The following issues are documented as HIGH or MEDIUM severity. They are not believed to enable funds loss in current deployments but should be addressed before production use at scale.

CORS hardening not complete for production. The current CORS configuration is permissive for development. Production deployments must restrict Access-Control-Allow-Origin to known frontend origins.

Rate limiting not tuned for production load. Per-agent rate limits are implemented but the default thresholds have not been validated under production traffic patterns. Operators should tune these values for their expected load before deploying publicly.

DNS rebinding protection not implemented. The proxy does not validate the Host header. A DNS rebinding attack could allow a compromised browser context to make requests to the proxy as if it were a local service. Mitigation: deploy behind a reverse proxy that enforces an allowlist of valid Host values.
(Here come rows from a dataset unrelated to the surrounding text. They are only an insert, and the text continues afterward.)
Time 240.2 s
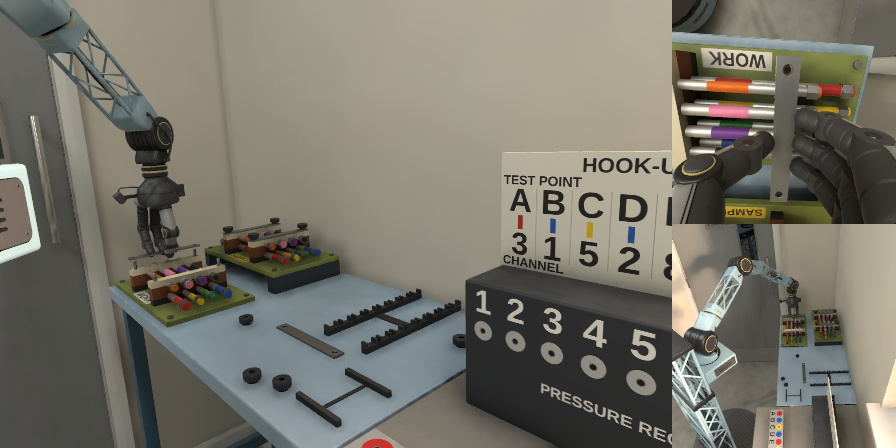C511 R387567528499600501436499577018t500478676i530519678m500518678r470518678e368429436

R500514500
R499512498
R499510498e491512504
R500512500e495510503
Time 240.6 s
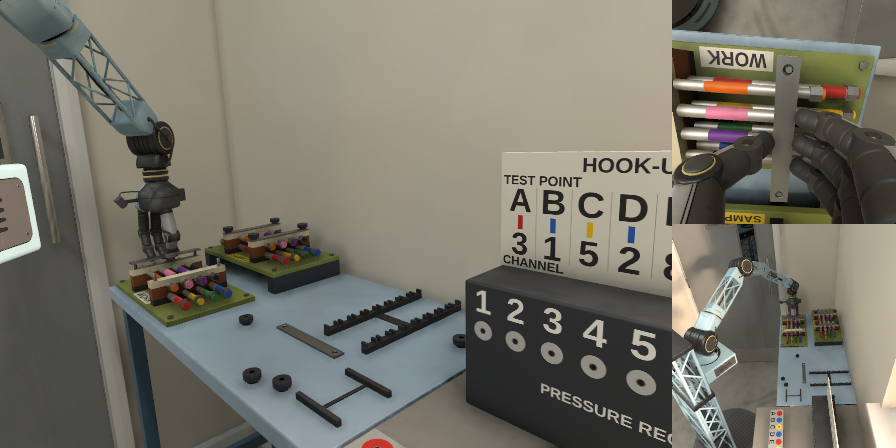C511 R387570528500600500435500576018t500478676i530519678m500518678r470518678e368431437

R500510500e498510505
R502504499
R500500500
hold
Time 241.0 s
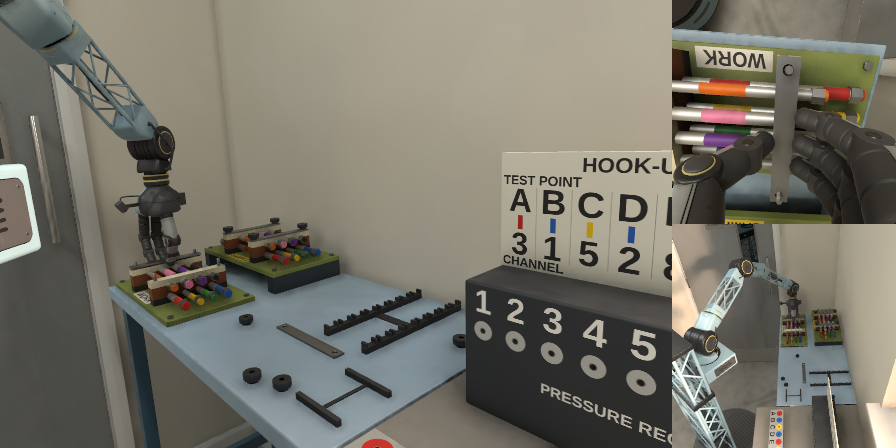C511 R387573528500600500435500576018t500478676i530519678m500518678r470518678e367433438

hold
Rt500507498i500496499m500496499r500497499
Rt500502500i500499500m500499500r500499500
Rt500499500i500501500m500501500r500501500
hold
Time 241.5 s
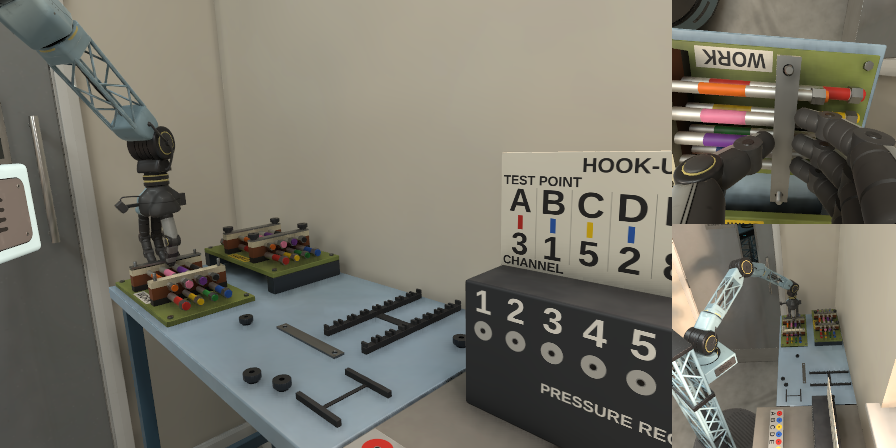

SIWE authentication flow partially tested. The Sign-In with Ethereum flow uses @supabase/ssr for cookie-based session persistence and has been fixed for chain switching issues. CSRF origin validation and error logging have been added to /api/auth/verify. The DEV_SKIP_AUTH=true environment variable is available for development but must never be set in production. Rate limiting on the /api/auth/verify endpoint is not yet implemented.


Security Best Practices for Deployers

The following steps are required for a secure production deployment.

Set a strong management API key. Generate a cryptographically random value for MANAGEMENT_API_KEY. All management endpoints require this key. Do not reuse keys across environments.

MANAGEMENT_API_KEY=$(openssl rand -hex 32)

Set log level to warn or error. Do not run with RUST_LOG=debug or RUST_LOG=trace in production. These levels can log request bodies and internal state. Use RUST_LOG=warn.

Enable RLS on all Supabase tables. Row-level security must be enabled before the service is exposed to external traffic. Confirm RLS status in the Supabase dashboard under Authentication > Policies for every table.

Rotate API keys on schedule. Rotate MANAGEMENT_API_KEY and any Supabase service role keys at least every 90 days, or immediately if a key may have been exposed.

Enforce HTTPS. The proxy and dashboard must be served over TLS only. Do not expose HTTP endpoints to the internet. Use a reverse proxy (nginx, Caddy, Cloudflare) to terminate TLS and enforce HTTPS redirects.

Never set DEV_SKIP_AUTH in production. The DEV_SKIP_AUTH=true environment variable bypasses all wallet authentication. It must not be present in any production environment configuration.

Validate USDC mint addresses. If deploying to a network other than mainnet or devnet, review the hardcoded mint addresses in the Solana program and update them to match the correct USDC deployment for that network.